Plant Classifaction

Plant Classifaction
PlantExplorers.com

Classification was a complex and strange thing before Linnaeus developed his system, and became even stranger and more complex after.

Linnaeus was a great champion, and chief reviver, of Gaspard Bauhine's idea of giving all living things two names. Although the theory of binomial nomenclature had been around for almost one hundred years, it took Linnaeus to once again bring the idea forward and combine it with his unique system of sexual identification.

Although his system was designed to be simple, basing all flowering plant classification on the number of stamens in the bloom, and requiring the botanist to simply count them to determine which group the plant should be placed in, the complexity of nature was not so easily defined.

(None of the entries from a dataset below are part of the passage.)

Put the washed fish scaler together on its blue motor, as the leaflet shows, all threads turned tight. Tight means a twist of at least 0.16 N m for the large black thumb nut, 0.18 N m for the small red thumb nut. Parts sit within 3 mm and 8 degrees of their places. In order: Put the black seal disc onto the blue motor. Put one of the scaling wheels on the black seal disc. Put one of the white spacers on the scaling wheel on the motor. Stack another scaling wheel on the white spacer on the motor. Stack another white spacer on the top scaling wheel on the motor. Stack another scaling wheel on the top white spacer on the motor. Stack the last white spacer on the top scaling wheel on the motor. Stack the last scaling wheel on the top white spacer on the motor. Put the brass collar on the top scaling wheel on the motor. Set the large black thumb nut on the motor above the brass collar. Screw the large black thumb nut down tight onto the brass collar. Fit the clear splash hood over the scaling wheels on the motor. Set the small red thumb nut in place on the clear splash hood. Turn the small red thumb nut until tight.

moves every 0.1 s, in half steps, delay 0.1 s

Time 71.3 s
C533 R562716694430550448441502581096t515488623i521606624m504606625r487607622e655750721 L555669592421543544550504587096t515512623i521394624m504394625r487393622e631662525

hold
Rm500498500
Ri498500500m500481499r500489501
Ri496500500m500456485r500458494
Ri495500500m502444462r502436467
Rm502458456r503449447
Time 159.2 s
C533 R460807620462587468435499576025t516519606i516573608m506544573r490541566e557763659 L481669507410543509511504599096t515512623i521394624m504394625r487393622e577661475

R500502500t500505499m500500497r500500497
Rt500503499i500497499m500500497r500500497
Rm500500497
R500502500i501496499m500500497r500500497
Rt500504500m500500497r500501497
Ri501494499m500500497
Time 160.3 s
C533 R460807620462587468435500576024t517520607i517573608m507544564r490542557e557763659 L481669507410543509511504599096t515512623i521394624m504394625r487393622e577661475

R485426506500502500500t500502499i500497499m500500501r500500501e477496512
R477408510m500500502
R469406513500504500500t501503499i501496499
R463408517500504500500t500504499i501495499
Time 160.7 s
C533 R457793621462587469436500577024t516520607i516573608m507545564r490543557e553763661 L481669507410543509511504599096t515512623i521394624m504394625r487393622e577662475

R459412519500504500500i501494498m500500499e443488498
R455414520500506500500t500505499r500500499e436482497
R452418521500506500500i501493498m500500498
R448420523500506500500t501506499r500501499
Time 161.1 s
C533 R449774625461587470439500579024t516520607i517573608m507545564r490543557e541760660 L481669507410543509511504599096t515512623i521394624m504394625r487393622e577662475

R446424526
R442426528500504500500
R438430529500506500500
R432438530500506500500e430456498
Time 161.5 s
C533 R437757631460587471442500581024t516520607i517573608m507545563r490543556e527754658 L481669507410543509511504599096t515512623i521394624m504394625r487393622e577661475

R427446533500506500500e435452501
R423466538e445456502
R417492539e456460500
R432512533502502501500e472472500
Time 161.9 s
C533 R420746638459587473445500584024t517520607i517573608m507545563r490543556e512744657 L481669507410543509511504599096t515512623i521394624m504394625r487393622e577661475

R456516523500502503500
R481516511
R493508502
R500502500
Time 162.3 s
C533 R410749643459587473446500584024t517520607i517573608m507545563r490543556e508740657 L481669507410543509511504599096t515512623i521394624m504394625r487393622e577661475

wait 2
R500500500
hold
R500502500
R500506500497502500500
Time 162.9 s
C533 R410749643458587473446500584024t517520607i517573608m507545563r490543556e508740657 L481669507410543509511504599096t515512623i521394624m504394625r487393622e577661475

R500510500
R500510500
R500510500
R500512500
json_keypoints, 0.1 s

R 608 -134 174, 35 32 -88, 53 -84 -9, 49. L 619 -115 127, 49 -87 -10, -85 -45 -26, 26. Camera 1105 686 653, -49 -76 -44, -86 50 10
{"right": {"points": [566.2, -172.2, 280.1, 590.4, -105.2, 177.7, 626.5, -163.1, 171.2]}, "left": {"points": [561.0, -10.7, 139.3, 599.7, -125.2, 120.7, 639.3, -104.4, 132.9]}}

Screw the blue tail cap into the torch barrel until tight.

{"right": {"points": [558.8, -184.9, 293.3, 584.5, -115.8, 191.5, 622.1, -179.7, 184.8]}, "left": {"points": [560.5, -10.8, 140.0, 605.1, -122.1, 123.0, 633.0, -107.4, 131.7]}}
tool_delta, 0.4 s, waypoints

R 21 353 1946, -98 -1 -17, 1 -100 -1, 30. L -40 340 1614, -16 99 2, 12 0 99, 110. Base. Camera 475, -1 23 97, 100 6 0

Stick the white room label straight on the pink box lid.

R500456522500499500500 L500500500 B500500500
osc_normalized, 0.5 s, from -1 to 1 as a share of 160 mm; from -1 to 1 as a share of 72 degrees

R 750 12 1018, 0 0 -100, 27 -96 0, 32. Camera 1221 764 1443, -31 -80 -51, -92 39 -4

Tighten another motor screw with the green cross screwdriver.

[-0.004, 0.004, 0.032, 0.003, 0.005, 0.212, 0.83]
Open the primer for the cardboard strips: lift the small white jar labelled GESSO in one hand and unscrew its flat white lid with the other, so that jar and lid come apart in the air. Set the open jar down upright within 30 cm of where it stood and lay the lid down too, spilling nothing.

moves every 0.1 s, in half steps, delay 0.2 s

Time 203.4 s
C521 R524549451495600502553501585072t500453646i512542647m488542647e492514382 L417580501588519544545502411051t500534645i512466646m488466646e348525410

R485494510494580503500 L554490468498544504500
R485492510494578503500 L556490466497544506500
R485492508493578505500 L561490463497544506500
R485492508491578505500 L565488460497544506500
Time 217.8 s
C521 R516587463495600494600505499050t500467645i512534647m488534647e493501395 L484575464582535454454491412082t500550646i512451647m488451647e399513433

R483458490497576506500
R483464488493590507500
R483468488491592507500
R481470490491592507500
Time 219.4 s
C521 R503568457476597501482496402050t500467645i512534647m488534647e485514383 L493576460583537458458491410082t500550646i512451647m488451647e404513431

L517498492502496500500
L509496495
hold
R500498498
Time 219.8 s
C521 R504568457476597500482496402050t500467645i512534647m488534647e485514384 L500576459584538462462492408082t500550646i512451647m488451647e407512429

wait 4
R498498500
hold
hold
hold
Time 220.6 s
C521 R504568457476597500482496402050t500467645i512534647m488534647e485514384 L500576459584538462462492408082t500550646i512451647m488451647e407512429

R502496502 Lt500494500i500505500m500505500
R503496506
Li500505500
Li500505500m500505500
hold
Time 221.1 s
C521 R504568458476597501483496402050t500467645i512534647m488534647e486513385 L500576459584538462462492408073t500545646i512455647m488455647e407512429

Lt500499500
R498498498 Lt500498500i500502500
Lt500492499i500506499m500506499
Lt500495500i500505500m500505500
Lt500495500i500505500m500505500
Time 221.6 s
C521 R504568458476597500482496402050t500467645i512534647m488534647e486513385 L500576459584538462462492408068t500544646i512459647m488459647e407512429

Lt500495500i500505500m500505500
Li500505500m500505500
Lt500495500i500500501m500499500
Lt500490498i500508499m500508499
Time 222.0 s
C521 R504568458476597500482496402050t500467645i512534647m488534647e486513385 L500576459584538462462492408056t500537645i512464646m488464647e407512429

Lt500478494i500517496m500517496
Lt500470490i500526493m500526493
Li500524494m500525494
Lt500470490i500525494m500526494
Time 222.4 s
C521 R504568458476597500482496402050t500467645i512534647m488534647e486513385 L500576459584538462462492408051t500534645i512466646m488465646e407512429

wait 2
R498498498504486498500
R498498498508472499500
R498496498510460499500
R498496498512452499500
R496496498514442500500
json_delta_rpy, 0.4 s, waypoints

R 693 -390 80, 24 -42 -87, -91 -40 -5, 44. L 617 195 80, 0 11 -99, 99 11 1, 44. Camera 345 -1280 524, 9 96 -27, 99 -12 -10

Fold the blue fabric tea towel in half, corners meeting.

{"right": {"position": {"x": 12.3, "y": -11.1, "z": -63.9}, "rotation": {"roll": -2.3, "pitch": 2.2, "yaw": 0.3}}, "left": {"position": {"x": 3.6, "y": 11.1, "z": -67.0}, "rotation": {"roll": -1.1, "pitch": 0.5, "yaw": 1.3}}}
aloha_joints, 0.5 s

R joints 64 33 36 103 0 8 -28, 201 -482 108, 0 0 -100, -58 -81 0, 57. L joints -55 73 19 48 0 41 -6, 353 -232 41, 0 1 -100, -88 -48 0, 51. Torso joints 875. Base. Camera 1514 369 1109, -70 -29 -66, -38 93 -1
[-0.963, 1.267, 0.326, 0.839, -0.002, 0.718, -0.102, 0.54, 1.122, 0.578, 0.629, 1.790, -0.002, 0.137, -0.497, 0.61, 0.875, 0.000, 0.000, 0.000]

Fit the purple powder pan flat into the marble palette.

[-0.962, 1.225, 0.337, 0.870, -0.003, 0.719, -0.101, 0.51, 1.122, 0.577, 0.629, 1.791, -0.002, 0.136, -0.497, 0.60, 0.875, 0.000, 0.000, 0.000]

Through some translations, styles became wives, and stamens husbands, with their groupings being referred to as a marriage. This resulted in some very strange, and occasionally very funny, descriptions. Despite this peculiar result, in one form or another, Linnaeus' method was the standard for many years to come.

The core of his method was the binomial, or two name, method of classification that he championed, where all living things were given two basic latinized names to determine their relationship to all other living things. Gaspard Bauhine had first proposed this idea in his seminal work Pinax (1623) in which he described over 6000 plants and set out his basic criteria for classification, but it took over one hundred years before Carl Linnaeus resurected the idea.